PCA on data matrix X uses SVD of the centered data. Principal components are columns of V (right singular vectors). Explained variance comes from squared singular values.

How do I compute SVD?

Theoretically: find eigenvalues/vectors of AᵀA and AAᵀ. Practically: use iterative algorithms (Golub-Reinsch, divide-and-conquer). Never form AᵀA explicitly—it loses precision!

What's the pseudoinverse good for?

A⁺ solves least squares: x = A⁺b gives min-norm least squares solution. Works for any matrix (not just invertible). A⁺ = VΣ⁺Uᵀ where Σ⁺ inverts nonzero singular values.

Why is low-rank approximation optimal?

Eckart-Young theorem: The rank-k truncated SVD minimizes ||A - B||₂ and ||A - B||_F over all rank-k matrices B. No other rank-k matrix gets closer to A.

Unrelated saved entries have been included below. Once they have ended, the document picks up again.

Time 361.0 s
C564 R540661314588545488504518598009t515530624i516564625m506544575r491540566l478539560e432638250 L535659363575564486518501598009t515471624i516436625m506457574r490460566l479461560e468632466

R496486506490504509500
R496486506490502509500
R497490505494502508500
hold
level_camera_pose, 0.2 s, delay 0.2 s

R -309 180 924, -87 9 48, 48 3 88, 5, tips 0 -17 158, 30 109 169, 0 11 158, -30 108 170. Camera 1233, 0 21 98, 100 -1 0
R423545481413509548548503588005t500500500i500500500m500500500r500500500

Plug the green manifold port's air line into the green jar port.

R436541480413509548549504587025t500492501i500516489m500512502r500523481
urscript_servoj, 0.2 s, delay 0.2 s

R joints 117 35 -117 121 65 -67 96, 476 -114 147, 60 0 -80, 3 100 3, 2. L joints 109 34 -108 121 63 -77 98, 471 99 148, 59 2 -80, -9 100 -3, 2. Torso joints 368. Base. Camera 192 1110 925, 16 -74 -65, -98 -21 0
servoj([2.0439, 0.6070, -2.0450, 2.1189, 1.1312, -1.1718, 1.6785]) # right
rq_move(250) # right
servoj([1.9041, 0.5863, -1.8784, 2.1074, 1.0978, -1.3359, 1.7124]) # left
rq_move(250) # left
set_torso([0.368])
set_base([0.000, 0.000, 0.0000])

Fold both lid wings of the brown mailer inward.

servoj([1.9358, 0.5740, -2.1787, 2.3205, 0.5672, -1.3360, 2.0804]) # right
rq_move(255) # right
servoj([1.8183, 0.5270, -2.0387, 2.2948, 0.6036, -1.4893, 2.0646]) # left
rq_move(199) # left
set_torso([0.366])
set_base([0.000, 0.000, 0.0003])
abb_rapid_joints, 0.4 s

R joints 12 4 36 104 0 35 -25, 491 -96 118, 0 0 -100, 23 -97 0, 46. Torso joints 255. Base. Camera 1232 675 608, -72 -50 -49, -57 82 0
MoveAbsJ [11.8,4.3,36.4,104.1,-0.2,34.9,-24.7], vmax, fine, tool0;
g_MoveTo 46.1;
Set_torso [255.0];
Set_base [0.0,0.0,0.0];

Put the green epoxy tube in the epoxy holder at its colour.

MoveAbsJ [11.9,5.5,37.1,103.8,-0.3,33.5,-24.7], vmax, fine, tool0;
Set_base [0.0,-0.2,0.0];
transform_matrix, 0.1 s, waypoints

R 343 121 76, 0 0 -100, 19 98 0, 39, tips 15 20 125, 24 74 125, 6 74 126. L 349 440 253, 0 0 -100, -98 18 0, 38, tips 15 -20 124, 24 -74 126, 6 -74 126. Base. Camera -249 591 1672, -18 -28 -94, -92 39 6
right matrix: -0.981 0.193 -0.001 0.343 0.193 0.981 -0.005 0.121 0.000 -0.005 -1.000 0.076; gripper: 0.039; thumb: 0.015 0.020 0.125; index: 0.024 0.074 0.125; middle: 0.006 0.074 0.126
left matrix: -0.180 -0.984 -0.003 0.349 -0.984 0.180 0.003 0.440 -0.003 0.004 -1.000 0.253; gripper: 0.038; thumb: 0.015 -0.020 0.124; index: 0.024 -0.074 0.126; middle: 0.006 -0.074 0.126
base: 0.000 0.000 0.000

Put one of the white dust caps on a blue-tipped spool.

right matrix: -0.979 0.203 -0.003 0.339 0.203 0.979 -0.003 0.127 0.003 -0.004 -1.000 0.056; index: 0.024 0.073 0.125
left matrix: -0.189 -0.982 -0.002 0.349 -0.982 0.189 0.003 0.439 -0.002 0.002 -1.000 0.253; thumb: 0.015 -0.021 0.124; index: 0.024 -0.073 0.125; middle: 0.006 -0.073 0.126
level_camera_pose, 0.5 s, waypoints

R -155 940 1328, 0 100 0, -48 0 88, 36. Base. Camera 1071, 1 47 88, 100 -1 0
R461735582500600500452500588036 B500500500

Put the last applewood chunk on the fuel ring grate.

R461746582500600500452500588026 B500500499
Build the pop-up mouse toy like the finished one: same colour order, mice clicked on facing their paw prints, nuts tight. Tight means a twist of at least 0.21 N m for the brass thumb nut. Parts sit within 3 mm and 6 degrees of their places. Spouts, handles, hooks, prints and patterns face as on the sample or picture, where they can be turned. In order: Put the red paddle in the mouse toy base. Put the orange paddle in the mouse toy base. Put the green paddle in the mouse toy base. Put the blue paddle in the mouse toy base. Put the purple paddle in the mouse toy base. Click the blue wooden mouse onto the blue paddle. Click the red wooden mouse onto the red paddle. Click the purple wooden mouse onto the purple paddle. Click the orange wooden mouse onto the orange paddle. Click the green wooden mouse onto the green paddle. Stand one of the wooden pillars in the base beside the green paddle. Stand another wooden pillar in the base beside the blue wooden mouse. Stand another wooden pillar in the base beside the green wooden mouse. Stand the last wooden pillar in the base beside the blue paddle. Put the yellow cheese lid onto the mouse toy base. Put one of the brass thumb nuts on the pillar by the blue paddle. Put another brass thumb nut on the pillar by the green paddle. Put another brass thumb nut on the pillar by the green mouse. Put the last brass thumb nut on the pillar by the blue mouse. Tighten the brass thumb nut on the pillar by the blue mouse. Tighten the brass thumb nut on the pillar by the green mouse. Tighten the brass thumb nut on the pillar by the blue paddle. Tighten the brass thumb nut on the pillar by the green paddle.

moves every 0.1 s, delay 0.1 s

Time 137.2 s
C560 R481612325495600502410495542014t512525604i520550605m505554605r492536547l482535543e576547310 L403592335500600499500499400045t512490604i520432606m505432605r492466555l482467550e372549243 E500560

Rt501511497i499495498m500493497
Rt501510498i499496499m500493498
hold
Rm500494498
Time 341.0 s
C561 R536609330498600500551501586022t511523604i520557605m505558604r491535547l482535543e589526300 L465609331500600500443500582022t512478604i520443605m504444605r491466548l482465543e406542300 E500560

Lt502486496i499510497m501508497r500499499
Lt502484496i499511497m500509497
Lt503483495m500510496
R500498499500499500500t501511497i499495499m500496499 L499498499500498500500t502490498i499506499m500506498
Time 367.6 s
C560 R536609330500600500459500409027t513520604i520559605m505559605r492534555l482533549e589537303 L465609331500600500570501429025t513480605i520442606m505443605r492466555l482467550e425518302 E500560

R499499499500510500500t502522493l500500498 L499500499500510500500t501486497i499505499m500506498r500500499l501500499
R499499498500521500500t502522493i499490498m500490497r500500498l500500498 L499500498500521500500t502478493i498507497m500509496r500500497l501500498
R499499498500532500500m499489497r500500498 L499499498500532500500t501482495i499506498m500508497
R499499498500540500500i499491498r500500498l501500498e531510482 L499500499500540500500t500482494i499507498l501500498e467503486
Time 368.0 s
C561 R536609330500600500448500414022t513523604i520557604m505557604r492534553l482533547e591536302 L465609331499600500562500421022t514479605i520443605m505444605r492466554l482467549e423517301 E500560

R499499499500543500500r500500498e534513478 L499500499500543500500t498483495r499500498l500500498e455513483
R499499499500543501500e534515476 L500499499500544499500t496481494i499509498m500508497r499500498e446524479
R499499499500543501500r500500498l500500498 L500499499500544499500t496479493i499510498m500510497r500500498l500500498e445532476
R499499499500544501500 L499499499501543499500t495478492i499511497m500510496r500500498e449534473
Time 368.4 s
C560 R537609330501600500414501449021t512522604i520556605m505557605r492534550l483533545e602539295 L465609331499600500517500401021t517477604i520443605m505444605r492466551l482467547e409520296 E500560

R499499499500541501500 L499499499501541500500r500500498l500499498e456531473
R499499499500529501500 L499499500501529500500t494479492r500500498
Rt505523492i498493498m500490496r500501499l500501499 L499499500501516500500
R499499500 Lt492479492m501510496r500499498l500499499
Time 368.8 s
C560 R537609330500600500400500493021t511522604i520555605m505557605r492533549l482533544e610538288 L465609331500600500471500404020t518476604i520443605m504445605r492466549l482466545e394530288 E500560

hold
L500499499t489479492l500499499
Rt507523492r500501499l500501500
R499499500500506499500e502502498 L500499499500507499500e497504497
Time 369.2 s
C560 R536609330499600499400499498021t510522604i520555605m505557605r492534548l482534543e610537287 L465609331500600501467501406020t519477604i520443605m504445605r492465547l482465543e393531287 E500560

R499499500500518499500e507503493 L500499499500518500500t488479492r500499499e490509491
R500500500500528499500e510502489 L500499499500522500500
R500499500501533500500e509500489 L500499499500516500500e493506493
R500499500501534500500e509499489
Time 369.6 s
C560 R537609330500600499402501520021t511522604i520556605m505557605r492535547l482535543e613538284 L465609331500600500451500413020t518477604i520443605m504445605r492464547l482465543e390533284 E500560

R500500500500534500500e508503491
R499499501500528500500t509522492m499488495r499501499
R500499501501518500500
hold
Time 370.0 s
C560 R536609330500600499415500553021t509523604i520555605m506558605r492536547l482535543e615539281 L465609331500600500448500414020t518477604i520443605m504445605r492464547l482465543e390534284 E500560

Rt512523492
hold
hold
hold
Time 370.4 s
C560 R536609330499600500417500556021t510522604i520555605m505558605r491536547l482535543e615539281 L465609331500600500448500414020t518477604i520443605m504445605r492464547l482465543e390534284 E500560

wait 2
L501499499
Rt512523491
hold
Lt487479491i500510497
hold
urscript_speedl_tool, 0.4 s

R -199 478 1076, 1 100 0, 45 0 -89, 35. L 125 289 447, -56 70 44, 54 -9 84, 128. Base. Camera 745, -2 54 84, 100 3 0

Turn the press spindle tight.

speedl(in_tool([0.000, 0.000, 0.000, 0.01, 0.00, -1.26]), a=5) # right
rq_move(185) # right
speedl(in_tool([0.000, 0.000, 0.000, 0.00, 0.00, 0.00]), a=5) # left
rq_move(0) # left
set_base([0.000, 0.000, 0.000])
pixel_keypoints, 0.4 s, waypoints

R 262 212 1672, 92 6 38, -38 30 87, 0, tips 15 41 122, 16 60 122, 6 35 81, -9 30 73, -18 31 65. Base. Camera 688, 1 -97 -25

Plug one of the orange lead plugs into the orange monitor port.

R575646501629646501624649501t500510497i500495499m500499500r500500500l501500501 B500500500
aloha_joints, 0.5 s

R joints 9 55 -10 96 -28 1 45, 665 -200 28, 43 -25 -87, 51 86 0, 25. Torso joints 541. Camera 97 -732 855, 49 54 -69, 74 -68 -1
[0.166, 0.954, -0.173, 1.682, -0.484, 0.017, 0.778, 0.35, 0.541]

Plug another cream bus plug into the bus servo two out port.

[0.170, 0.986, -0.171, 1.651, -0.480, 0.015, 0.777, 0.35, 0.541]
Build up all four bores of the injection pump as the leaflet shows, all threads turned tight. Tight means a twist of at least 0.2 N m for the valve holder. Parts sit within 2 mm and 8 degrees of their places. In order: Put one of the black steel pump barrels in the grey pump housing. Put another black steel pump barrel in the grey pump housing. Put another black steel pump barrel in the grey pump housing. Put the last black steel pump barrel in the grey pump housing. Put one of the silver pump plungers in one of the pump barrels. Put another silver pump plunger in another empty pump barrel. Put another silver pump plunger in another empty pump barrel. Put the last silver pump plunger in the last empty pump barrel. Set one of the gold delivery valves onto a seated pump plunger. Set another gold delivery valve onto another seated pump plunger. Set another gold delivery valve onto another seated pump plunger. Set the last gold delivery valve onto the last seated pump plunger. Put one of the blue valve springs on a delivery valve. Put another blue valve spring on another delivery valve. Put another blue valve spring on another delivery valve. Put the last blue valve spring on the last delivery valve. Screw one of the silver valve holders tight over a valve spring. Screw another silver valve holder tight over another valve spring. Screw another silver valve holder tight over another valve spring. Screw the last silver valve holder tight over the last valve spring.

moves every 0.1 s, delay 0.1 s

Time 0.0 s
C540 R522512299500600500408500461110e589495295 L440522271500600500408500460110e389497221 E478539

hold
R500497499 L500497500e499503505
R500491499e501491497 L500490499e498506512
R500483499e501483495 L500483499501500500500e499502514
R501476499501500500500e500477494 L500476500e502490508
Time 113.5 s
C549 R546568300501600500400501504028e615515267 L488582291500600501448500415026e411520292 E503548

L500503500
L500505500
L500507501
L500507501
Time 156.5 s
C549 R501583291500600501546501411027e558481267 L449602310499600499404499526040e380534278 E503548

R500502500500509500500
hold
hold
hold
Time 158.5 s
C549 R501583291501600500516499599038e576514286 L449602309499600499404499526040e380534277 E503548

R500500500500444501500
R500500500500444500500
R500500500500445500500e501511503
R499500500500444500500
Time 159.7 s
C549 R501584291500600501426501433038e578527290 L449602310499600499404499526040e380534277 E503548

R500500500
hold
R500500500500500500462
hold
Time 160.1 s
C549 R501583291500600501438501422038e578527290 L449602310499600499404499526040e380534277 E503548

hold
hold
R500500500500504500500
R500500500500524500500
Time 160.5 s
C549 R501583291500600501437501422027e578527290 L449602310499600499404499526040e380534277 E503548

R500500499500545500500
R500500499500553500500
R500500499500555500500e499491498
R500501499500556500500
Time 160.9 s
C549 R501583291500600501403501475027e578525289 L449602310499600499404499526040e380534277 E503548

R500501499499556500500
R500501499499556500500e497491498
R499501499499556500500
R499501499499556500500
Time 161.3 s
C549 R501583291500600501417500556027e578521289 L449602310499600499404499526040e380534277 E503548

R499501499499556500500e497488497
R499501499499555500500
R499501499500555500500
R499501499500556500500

What does the condition number tell us?

κ(A) = σ₁/σₙ measures sensitivity to perturbations. Large κ means ill-conditioned: small input changes cause large output changes. Affects numerical stability.

Can singular values be negative?

No! Singular values are always non-negative (they're square roots of eigenvalues of the positive semidefinite matrix AᵀA). By convention, they're ordered σ₁ ≥ σ₂ ≥ ... ≥ 0.